If a GPU is not available, deployment can be done also on CPU. ANnotation will be substantially slower. If it is the case it is recommended to use the CPU dockerized version instead of GPU:

  1. docker pull alvaroalon2/bionlp_cord19_annotation:cpu
  2. docker run --name annotation -it --network 'host' -e SOLR_URL="http://librairy.linkeddata.es/solr/" alvaroalon2/bionlp_cord19_annotation:cpu

Models

One model was proposed for each of the entity classes: Diseases, Chemicals and Genenetic. Therefore, the final system is composed by three models in which each of them carries out the annnotation of its proper entity class. System will automatically check if models have been previously stored in its proper folder.

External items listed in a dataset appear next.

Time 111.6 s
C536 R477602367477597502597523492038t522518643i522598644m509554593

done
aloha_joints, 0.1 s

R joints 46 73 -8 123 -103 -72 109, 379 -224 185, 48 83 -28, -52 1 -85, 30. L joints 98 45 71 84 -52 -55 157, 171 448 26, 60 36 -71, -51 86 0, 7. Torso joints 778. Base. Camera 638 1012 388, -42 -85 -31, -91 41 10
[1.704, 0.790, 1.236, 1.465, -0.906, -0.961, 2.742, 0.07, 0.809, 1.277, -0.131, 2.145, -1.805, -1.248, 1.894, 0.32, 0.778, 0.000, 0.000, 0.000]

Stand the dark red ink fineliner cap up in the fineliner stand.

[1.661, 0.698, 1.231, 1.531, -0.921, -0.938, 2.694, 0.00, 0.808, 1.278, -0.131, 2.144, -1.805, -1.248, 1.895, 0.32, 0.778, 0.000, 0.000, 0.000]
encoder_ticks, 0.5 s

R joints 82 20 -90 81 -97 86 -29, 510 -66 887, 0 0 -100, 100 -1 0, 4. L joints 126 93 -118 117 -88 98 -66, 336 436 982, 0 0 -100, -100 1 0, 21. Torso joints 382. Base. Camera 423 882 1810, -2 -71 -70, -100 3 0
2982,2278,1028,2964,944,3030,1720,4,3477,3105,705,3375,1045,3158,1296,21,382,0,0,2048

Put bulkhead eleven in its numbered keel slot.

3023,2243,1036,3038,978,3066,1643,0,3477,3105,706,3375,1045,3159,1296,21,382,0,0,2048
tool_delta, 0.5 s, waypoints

If the model is missing an automatical download of a cached version is download from its proper Huggingface repository where proposed models were uploaded. These are the repositories for the proposed models:

Further details are described on: bio-nlp/models. Models could be leveraged in other required systems if desired.

Fine-tuning

Fine-tuning process was done in Google Collab using a TPU. For that purpose Fine_tuning.ipynb Jupyter Notebook is proposed which make use of the scripts found on bio-nlp/fine-tuning which has been partially adapted from the originally proposed in BioBERT repository in order to allow TPU execution and the use of a newer version of huggingface-transformers.

Embedding visualization

Details about visualization can be found on bio-nlp/Embeddings along with an example.